Although the body was in reasonable order, this thing was a mechanical heap. Al did not believe in fixing cars, he just sold them and found another. It was certainly cheaper that way, as I discovered in California some years later where I coaxed a decrepit Studebaker into periodic life.

Page 11: Terry Morris’ Photo Album

Al Cohen with his cat and his dog.

Al and Naty had no children, but loved their animals. People after my own heart. Al was always great company and introduced me to the music of Huddy Leadbetter.

Page 12: Terry Morris’ Photo Album

Pauline Morris and Barbara Biely. LSE. June 1960.

Pauline died in 1979. Barbara, still a dear friend, has done important research on ageing, is the matriarch of a great family in California, and remains as bright a star as ever.

Page 13: Terry Morris’ Photo Album

Barbara Biely and Terence Morris. LSE June 1960.

Around this time the School rented accommodation in the Strand opposite St Clement Danes. This was one of two rooms on the top floor of a building that was home to a tailor, a tobacconist and a men’s barber. Heated by gas fires it was primitive, but comfy. It was literally a minute or two away from Louis’ chambers, which was very convenient. And NO, that’s not my handbag . .

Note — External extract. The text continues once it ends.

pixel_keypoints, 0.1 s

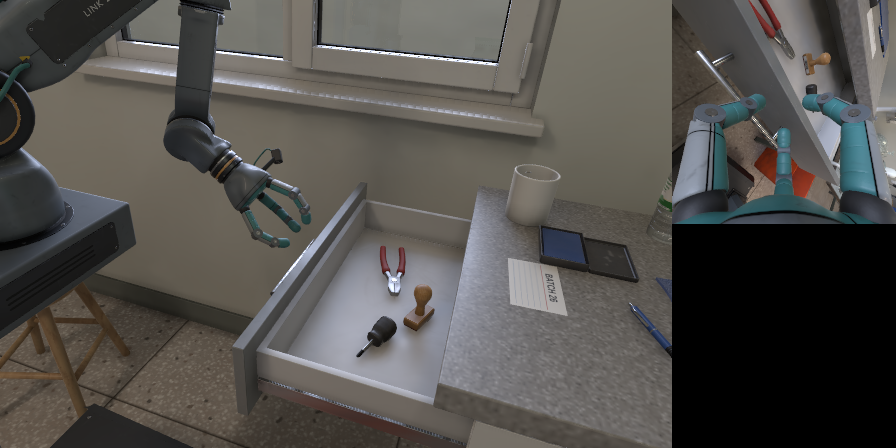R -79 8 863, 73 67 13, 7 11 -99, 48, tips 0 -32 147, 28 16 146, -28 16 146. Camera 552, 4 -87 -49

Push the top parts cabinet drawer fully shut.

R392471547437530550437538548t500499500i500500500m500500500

Page 14: Terry Morris’ Photo Album

The Weather Deck of HMP Weare.

Weare was the accommodation barge from the Gulf of Mexico that first served as a prison hulk in New York subsequently bought by HM government to be moored alongside in Portland Harbour. Frances Crook, Secretary of the Howard League, together with the Chairman, Andrew Rutherford and I, visited the day before the first prisoners arrived. This deck was the exercise area and given the eastern side of Portland is fully exposed from NE to SE it would have been difficult even to stand up on it in any thing fiercer than Beaufort Force 6.

Page 15: Terry Morris’ Photo Album

The Croydon Photographs

These are six pictures selected from a number taken by me of the areas where juvenile offenders were to be found. Here we are looking for the most part at a forgotten Croydon ignored by the more affluent parts of this then County Borough. Taken on my ancient Kodak bellows camera in 120 format they are printed on glass slides

Page 16: Terry Morris’ Photo Album

The Croydon photographs.

Page 17: Terry Morris’ Photo Album

The Croydon photographs.

Page 18: Terry Morris’ Photo Album

The Croydon photographs.

Page 19: Terry Morris’ Photo Album

The Croydon photographs.

Page 20: Terry Morris’ Photo Album

The Croydon photographs.

Page 21: Terry Morris’ Photo Album

The Croydon photographs.

Page 22: Terry Morris’ Photo Album

AND A FINAL SHOT FROM 1954

This is the 1954 Mark 1 Ford Consul, OXP 679, in which I was privileged to convey Margaret Mead from rural Sussex to London. Being a Ford, it of course broke down and the relaxed comment from the Grande Dame of Pacific anthropology was:“ In this country the gremlins work with IBM cards”. A stone had struck the radiator drain tap, thereby emptying the cooling system, and the engine boiled. A nearby cottage kindly supplied hot water to get us on the road again. Though a bigger car, the mechanical pedigree of the Mark 1 Consul had features in common with the Ford Prefect 100E (with the not dissimilar registration, OXF 12) pictured on the cover of Fine Lines and Distinctions.In retrospect, having driven both models I wonder if they were just early Skodas in disguise?